Cuando a Batya se le presentó un párrafo según el cual las conclusiones escritas eran vinculantes, respondió que no recordaba haber leído ese párrafo.
Batya testificó además que después del examen, debido a que estaba debatiendo si comprar el automóvil, regresó al campo y dijo que debería pensarlo. Dos días después, regresó con su novio, quien notó en ese momento que el plástico dentro del automóvil estaba desmantelado y que el automóvil estaba desmantelado desde el interior. Después de que les dijo a los vendedores en el lote que no estaba segura de querer comprar el automóvil, los vendedores estaban muy enojados, comenzaron a "estresarlos" y le dijeron que no podía cambiar de opinión. El ambiente, dijo, era muy desagradable. Debido a que no se sentía cómoda en esa situación, llevó el automóvil a una nueva inspección en el garaje para verificar si no había fugas de aceite, y después de la inspección le dijeron que no había fugas de aceite.

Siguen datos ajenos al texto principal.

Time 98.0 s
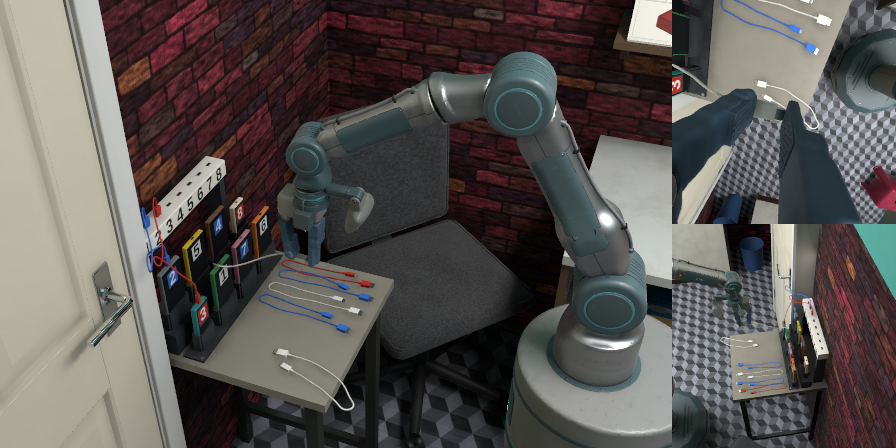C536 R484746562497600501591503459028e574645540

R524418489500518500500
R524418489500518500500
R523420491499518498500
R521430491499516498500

Ella y un amigo regresaron al Instituto Computetest, después de que la prueba había estado en sus manos antes, cuando una empresa también revisó el informe de la prueba y le hicieron preguntas adicionales al examinador sobre los defectos que aparecen en el informe de la prueba. Señaló que incluso se puso en contacto con la policía después de su interrogatorio y aclaró que no recordaba un detalle específico durante el interrogatorio, y después de preguntarle a su amiga qué dijo el examinador, desea aclarar esto:
"Batya recordó que en nuestro interrogatorio no sabía lo que un inspector del Instituto de Computación le había dicho sobre una fila de cuerpos de prueba, pero después del interrogatorio, resultó, le dijo su amiga, que le había preguntado al inspector y el inspector respondió, con respecto al cuerpo, que eran las partes de la lata" (19 de julio de 2011, p. 638, línea 38, a p. 639, línea 2).
Al mismo tiempo, el representante del campo comenzó a pelearse con el inspector y le preguntó por qué le había dicho que el vehículo no estaba en buenas condiciones. El examinador respondió que tenía que decirle la verdad. Este hecho fortaleció la creencia del inspector y, por lo tanto, llegó a la conclusión de que si el inspector dijo que el vehículo estaba en buenas condiciones, entonces probablemente estaba realmente en buenas condiciones.